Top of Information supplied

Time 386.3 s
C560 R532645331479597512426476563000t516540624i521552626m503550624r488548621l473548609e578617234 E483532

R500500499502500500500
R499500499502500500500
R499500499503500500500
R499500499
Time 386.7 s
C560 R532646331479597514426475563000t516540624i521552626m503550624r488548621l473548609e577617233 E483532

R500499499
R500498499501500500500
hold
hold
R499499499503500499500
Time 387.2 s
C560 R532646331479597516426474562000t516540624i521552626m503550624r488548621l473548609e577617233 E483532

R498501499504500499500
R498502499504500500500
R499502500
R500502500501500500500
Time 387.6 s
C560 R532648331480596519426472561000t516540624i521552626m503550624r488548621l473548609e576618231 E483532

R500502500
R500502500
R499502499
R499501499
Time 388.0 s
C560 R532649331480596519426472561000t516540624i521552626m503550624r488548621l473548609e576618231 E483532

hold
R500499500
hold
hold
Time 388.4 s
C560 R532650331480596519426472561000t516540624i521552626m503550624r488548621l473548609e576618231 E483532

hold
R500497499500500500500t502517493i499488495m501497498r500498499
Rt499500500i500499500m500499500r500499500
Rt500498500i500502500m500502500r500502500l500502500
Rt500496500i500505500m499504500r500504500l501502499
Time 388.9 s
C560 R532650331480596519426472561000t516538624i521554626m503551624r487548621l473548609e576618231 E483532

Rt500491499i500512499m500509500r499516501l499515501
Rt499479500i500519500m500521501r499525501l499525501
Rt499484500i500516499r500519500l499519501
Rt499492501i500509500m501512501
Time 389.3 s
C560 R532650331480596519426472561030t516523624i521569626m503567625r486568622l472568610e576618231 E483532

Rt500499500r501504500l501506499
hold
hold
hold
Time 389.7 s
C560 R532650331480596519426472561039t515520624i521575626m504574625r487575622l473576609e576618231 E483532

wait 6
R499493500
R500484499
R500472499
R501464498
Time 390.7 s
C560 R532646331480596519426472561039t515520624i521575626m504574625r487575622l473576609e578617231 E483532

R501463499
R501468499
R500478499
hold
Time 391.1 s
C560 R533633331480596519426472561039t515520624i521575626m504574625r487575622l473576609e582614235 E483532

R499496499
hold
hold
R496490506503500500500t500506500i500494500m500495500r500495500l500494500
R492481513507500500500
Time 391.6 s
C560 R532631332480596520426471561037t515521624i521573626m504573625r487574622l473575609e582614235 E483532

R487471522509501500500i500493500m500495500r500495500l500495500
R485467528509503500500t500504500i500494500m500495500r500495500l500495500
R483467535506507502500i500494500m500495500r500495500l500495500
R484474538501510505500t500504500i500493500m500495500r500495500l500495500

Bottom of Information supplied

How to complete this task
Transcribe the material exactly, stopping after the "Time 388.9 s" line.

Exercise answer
Time 386.3 s
C560 R532645331479597512426476563000t516540624i521552626m503550624r488548621l473548609e578617234 E483532

R500500499502500500500
R499500499502500500500
R499500499503500500500
R499500499
Time 386.7 s
C560 R532646331479597514426475563000t516540624i521552626m503550624r488548621l473548609e577617233 E483532

R500499499
R500498499501500500500
hold
hold
R499499499503500499500
Time 387.2 s
C560 R532646331479597516426474562000t516540624i521552626m503550624r488548621l473548609e577617233 E483532

R498501499504500499500
R498502499504500500500
R499502500
R500502500501500500500
Time 387.6 s
C560 R532648331480596519426472561000t516540624i521552626m503550624r488548621l473548609e576618231 E483532

R500502500
R500502500
R499502499
R499501499
Time 388.0 s
C560 R532649331480596519426472561000t516540624i521552626m503550624r488548621l473548609e576618231 E483532

hold
R500499500
hold
hold
Time 388.4 s
C560 R532650331480596519426472561000t516540624i521552626m503550624r488548621l473548609e576618231 E483532

hold
R500497499500500500500t502517493i499488495m501497498r500498499
Rt499500500i500499500m500499500r500499500
Rt500498500i500502500m500502500r500502500l500502500
Rt500496500i500505500m499504500r500504500l501502499
Time 388.9 s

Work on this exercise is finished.